For people not in our business, 'the race for space' means governments trying to outdo each other in exploring the heavens. In our world, the phrase has another connotation–PR pros attempting to gain media coverage for those they represent.
Having a large budget gives communicators the opportunity to expand a program, but limited resources can also lead to success. Less sometimes is more. Often a limited budget forces you to concentrate on tightly targeting media, which can help gain coverage efficiently.
Here are some ways to gain major media with a limited budget.
- Forget trying to develop the big, expensive creative idea. Media members don’t care about your creativity. They are interested in the news value of your pitches.
- Throw away the PR rulebook and think out of the box. Despite the above dissing of big, expensive creativity, media want something different. Instead of limiting your pitch to a few lines–a PR hallmark–be expansive. Construct your pitch as a mini-feature story. If well crafted, it should provide the journalist with several ways to approach a story. The exception is when pitching an important hard news story.
- For corporations, develop an issue in the news and will remain there for at least a year. Example: Speaking out against corporate corruption always results in publicity, at a minimum cost. All it takes is a willing company and phone calls to set up interviews.
- For product promotion. Give reporters and producers something different than the usual spokesperson pitches. Example: For a product (except a truly new product, which sometimes is considered hard news) provide journalists with a history from the time it was invented to the present. Emphasize how changes improved it. Deploy a spokesperson who was involved with updating the product.

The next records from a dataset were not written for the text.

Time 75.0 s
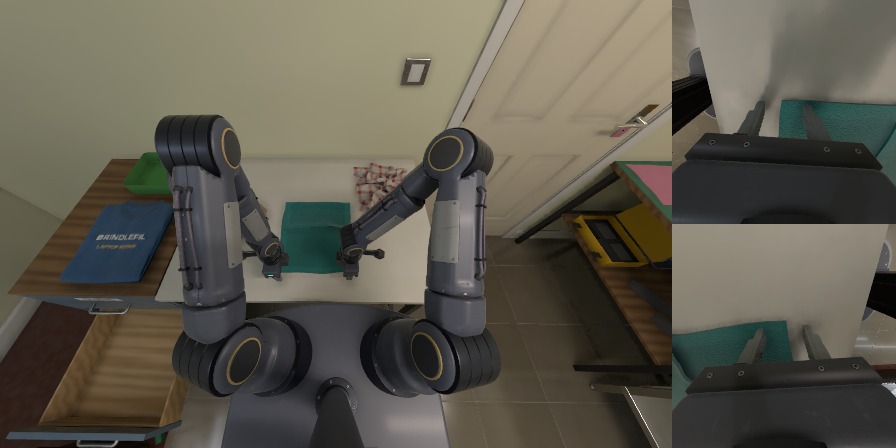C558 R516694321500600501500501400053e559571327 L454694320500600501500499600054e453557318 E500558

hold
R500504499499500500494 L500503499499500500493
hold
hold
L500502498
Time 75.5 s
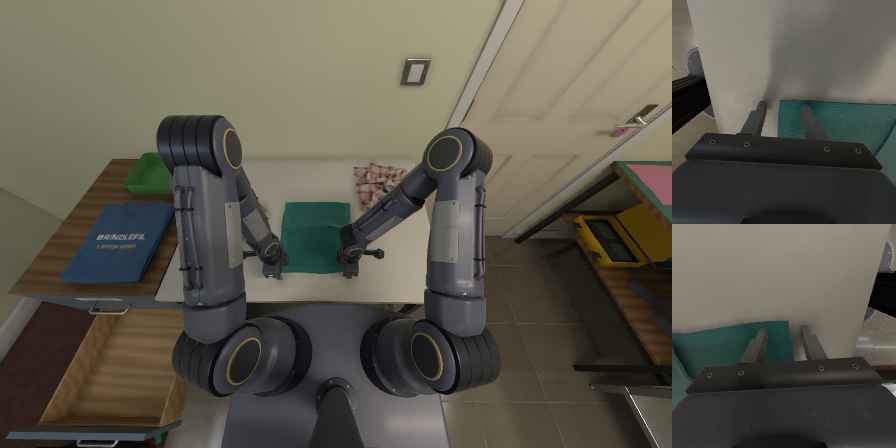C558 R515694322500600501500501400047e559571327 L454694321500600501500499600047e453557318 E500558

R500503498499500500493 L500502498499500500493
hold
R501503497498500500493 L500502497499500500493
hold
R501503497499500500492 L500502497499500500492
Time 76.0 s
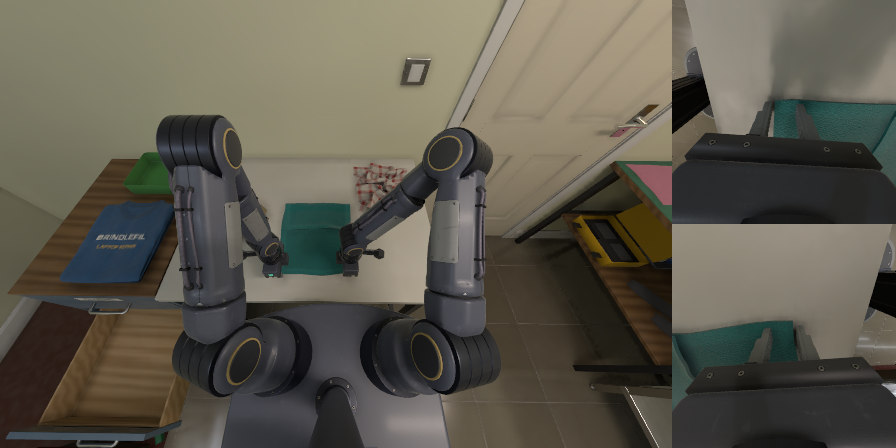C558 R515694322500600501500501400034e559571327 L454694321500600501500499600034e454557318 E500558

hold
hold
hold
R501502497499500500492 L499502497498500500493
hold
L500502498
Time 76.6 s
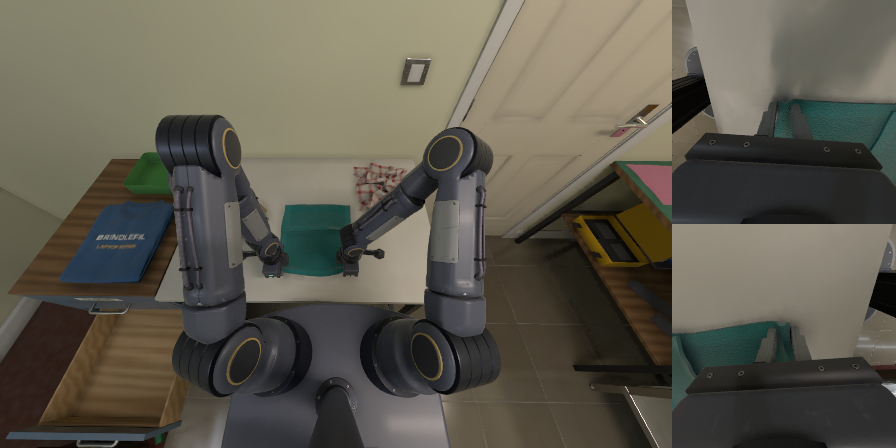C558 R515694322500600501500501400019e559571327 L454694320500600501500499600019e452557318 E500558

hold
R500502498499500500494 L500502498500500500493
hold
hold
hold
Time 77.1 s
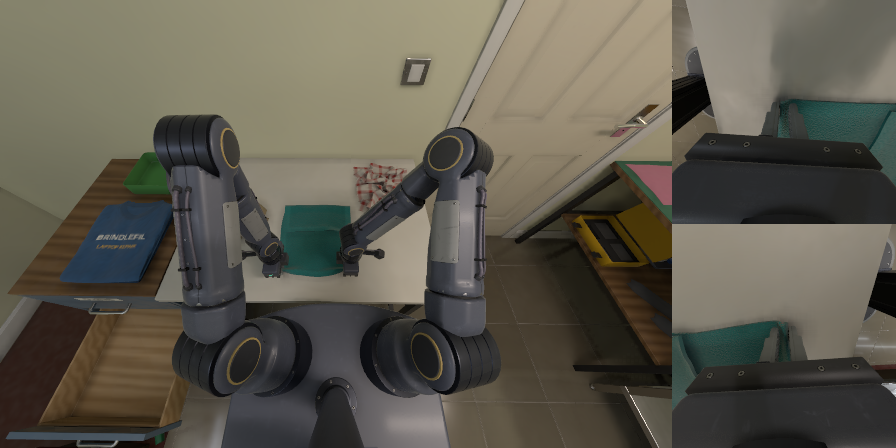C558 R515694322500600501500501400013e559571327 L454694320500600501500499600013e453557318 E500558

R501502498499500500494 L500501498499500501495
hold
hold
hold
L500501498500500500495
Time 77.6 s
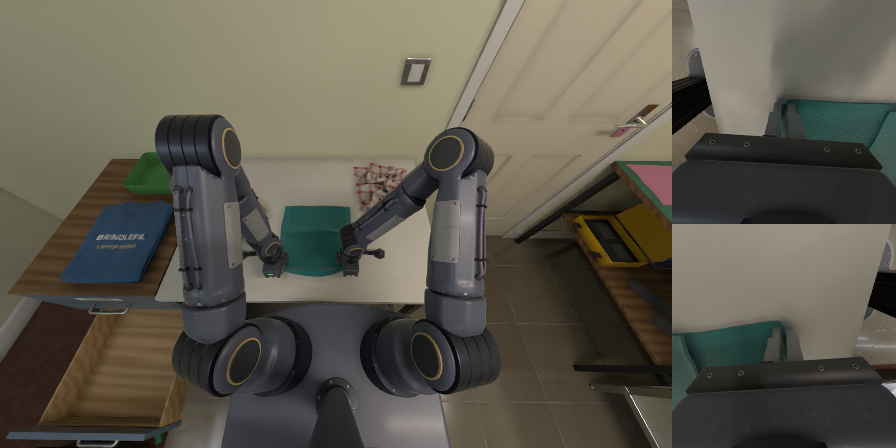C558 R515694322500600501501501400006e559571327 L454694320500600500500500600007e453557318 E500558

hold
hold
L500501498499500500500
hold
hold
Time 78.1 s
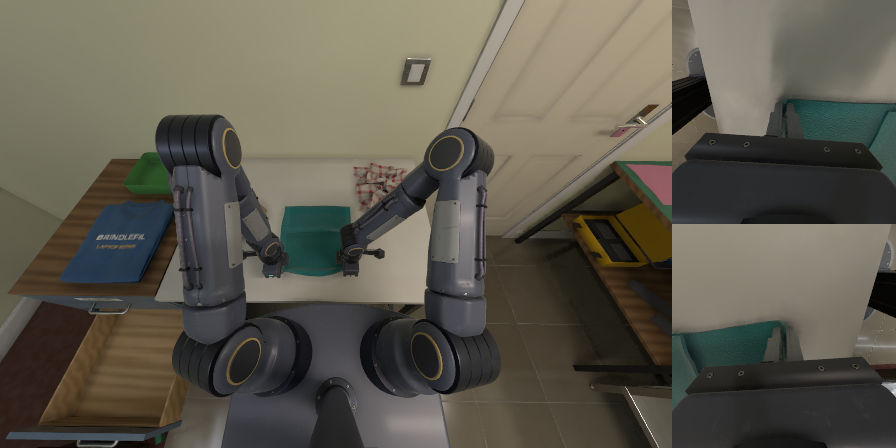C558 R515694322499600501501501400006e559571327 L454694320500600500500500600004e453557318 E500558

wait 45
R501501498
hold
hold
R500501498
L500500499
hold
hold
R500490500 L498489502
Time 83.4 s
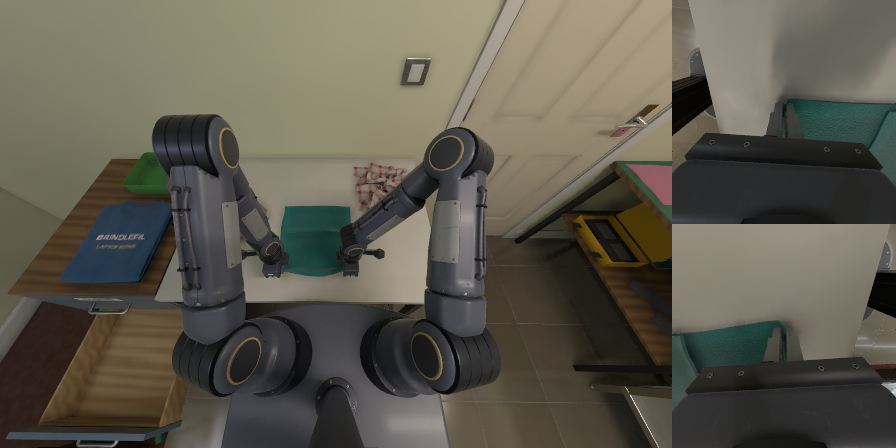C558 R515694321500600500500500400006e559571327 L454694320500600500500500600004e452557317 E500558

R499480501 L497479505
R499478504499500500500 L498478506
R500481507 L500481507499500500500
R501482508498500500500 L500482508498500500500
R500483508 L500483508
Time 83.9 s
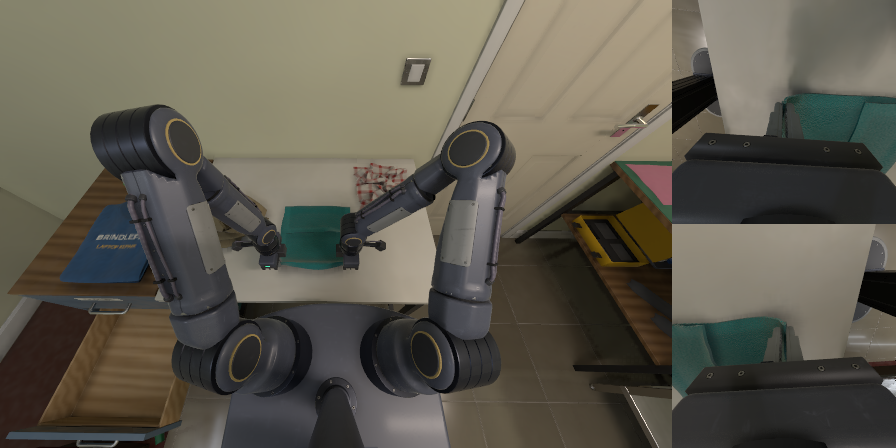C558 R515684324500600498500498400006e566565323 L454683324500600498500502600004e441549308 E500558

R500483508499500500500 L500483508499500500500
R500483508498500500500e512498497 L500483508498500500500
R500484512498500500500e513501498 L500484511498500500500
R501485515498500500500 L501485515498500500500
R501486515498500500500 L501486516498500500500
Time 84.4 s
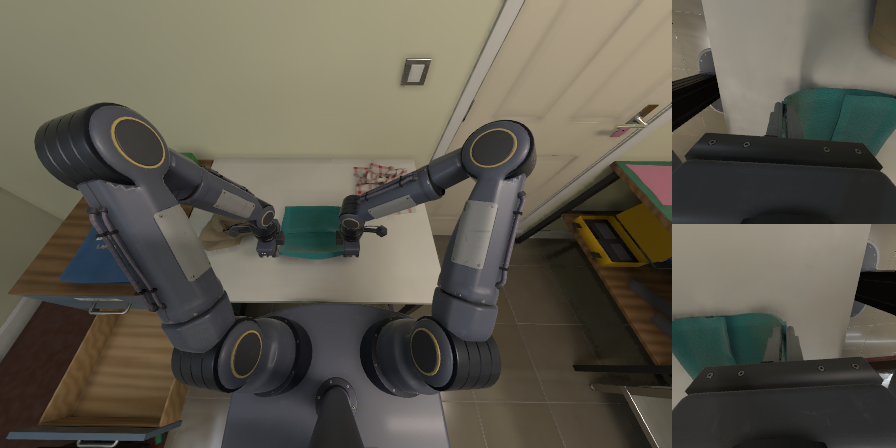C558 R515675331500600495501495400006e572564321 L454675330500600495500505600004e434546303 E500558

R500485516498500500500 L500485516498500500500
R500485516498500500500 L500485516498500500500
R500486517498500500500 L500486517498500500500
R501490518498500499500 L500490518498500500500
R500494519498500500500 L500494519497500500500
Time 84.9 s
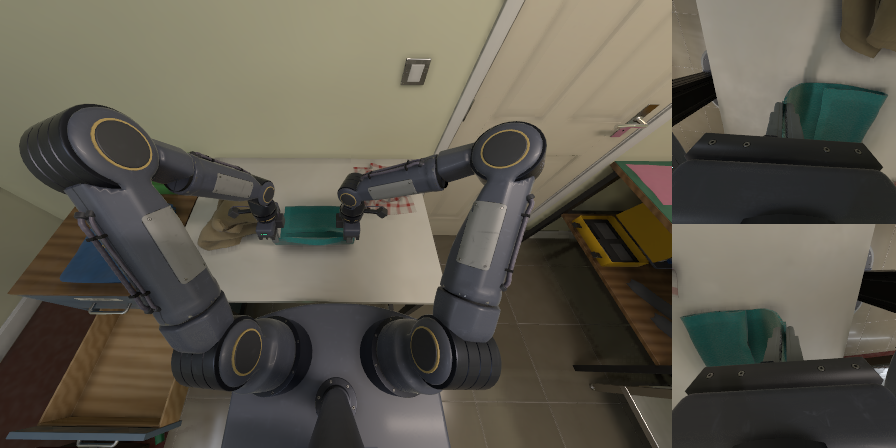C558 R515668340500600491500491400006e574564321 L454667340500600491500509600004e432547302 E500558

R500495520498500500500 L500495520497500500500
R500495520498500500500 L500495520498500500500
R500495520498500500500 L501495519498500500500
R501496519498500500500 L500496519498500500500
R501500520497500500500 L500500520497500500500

- When using spokespeople be different than 99.9% of your competitors. Pitch journalists with an unexpected spokesperson. Example: Reach into the scientific or academic communities for candidates to talk about your products. Use well-known personalities who have not been in the news recently.
A Flagship Project: Good and Bad
Many PR pros strive for the multi-million dollar flagship projects. Senior management watches those most closely. Working on a flagship project, though, has its good and bad points.
- The Good: It shows that supervisors have confidence in you.
- The Bad: These projects usually have multiple handlers. As a result, it’s difficult to demonstrate what sets you apart from the run-of-the-mill staffers. Your exceptional contribution to success may go unnoticed. Others may camouflage your talent; they want to receive the credit. For PR pros at agencies, a rule of thumb is the larger an account, the less chance you have to stand out.
- The OMG Factor: If a flagship project's results are disastrous, some supervisors may point fingers at innocent staffers; they want to save their own jobs. Your extraordinary work will not prevent you from catching heat.
Shine in the Darkness
Early in my career, as a journalist and later in PR, I always volunteered to cover unglamorous news stories or to work on minor PR projects. That gave me an opportunity to demonstrate creativity. (Remember, at an agency you have to find ways to let management know of your contributions.)
So, if assigned to a small or mid-sized project or account, think of it as an opportunity to demonstrate your ability. Proving that a limited budget is not a deterrent to achieving the desired results is a sure way to impress. Doing that will help those you represent, help the agency (if you work for one) and, importantly, help you.
So don’t be envious of colleagues assigned to glam projects or stories. It's likely they'll get lost in team results’ reports, their contributions hidden. You have a better chance of gaining attention doing outstanding work on a smaller project.